Von Henning Klüver |
    Also François Pinault hat das Rennen gemacht. Der Franzose, der eine der größten und wichtigsten Sammlungen von Gegenwartskunst der Welt besitzt, soll in Venedig das neue Zentrum für Kunst unseres Zeitalters betreiben. Der japanische Architekt Tadao Ando wird dafür die historischen Zollgebäude an der Punta della Dogana zwischen dem Canal Grande und dem Canale della Giudecca umbauen.

    Um das neue Museum hatte sich auch die New Yorker Guggenheim Stiftung mit einem Entwurf der Architektin Zaha Hadid beworben. Mit der Wohnanlage von Peggy Guggenheim, die nur einen Steinwurf von der Punta della Dogana entfernt liegt, ist die amerikanische Stiftung bereits mit einem Sammlungsbestand in Venedig präsent.

    Eine von der Stadt eingesetzte Kommission konnte sich im Januar nicht zwischen den beiden Einrichtungen entscheiden und verlangte eine Konkretisierung der Bewerbung für das neue Kunstzentrum, das eine feste Sammlung besitzen soll. Dazu sollen Wechselausstellungen in Zusammenarbeit mit der Stadt kommen. Pinault legte eine genaue Liste von 141 Arbeiten u.a. von Keith Haring, Alghiero Boetti, Mario Merz und Mimmo Paladino vor. Sie sollen Bestandteil der Dauerausstellung sein. Guggenheim wollte sich erst nach dem Zuschlag für konkrete Werke entscheiden.

    Bürgermeister Massimo Cacciari verkündigte jetzt, dass Guggenheim somit der Ausschreibung nicht nachgekommen sei. Die Stadt Venedig werde jetzt nur noch mit Pinault weiter verhandeln. Der französische Sammler ist ein Großunternehmer von Luxusmarken wie Gucci, Yves Saint Laurent, dem außerdem noch das Aktionshaus Christie's gehört. Er betreibt in Venedig bereits seit zwei Jahren den Palazzo Grassi.
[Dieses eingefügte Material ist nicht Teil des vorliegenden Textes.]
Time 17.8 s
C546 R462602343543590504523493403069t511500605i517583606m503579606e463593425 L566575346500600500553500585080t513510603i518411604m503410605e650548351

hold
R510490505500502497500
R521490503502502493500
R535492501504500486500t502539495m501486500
Der Ausstellungspalast ist aber viel zu klein für seine sagenumwobene Sammlung. Angeblich soll sie aus mehr als 2000 Exponaten bestehen, von denen bislang nur wenige hundert Werke gezeigt wurden. Doch möchte die Stadt im spätbarocken Ausstellungspalast kein "Museum Pinault" wachsen sehen, sondern einen Ort haben, in dem neben Teilen der Sammlung Pinault vor allem große kulturelle und auch kulturhistorische Themenstellungen präsentiert werden.
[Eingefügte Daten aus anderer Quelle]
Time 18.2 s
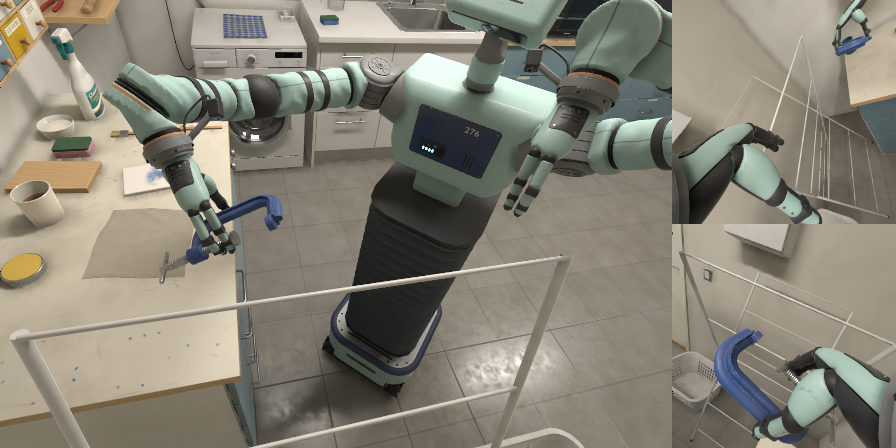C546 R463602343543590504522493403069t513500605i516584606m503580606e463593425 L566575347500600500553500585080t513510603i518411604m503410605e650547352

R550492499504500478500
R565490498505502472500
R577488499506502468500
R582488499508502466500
    Deshalb vor allem favorisierte Bürgermeister Massimo Cacciari und die Mitte-Links-Regierung der Stadt Venedig von Anfang an die Bewerbung Pinaults. Guggenheim wurde dagegen von dem Regionalpräsidenten Giancarlo Galan und der Mitte-Rechts-Regierung der Region Venetien unterstützt. Zu erwarten ist, dass Galan, dessen Rivalität zu Cacciari seit Jahren die Lokalpolitik prägt und nicht selten lahm legt, versuchen wird, die reichlich bürokratisch anmutende Entscheidung zu Gunsten Pinaults wieder umzustoßen.

    Bei Guggenheim in Venedig will sich in diesen Tagen niemand äußern. Bereits in den frühen neunziger Jahren hatte es den Versuch von Guggenheim gegeben, nach Entwürfen des Mailänder Architekten Vittorio Gregotti die Punta della Dogana zu einem Museumskomplex umzugestalten. Doch diese Pläne scheiterten damals an einem jahrelangen bürokratisches Fingerhakeln bei der Übergabe des Zollagers von Staat- in Kommunalbesitz. Es ist nicht auszuschließen, dass sich die New Yorker nach der erneuten negativen Entscheidung über das Bestehende hinaus nicht weiter in Venedig engagieren wollen. Sie werden wohl und nach Alternativen in Italien und am Alpenkranz suchen. Umgekehrt, und das war wohl auch die Befürchtung von Bürgermeister Cacciari, hätte Pinault sich in Venedig weniger engagiert als vorgesehen, wenn er verloren hätte. Die französische Stadt Lille lockte bereits mit einem Museumsbau ganz allein für Pinault.

    So hat die Stadt Venedig mit dieser Entscheidung ihre Bindung an einen wichtigen Partner gestärkt, zugleich aber die an einen anderen geschwächt. Sicher, mit dem neuen Zentrum für Gegenwartskunst und zusammen mit bestehenden Einrichtungen wie Biennale, Palazzo Grassi, Peggy Guggenheim und vielen weiteren kleinen Institutionen wird die Lagunenstadt immer mehr zu einer weltweit bedeutenden Spielstätte von Gegenwartskunst. Aber wäre es nicht doch möglich gewesen, sich an der Punta della Dogana für ein architektonisches Projekt zu entscheiden, dass dann zwei Einrichtungen partnerschaftlich bespielt hätten?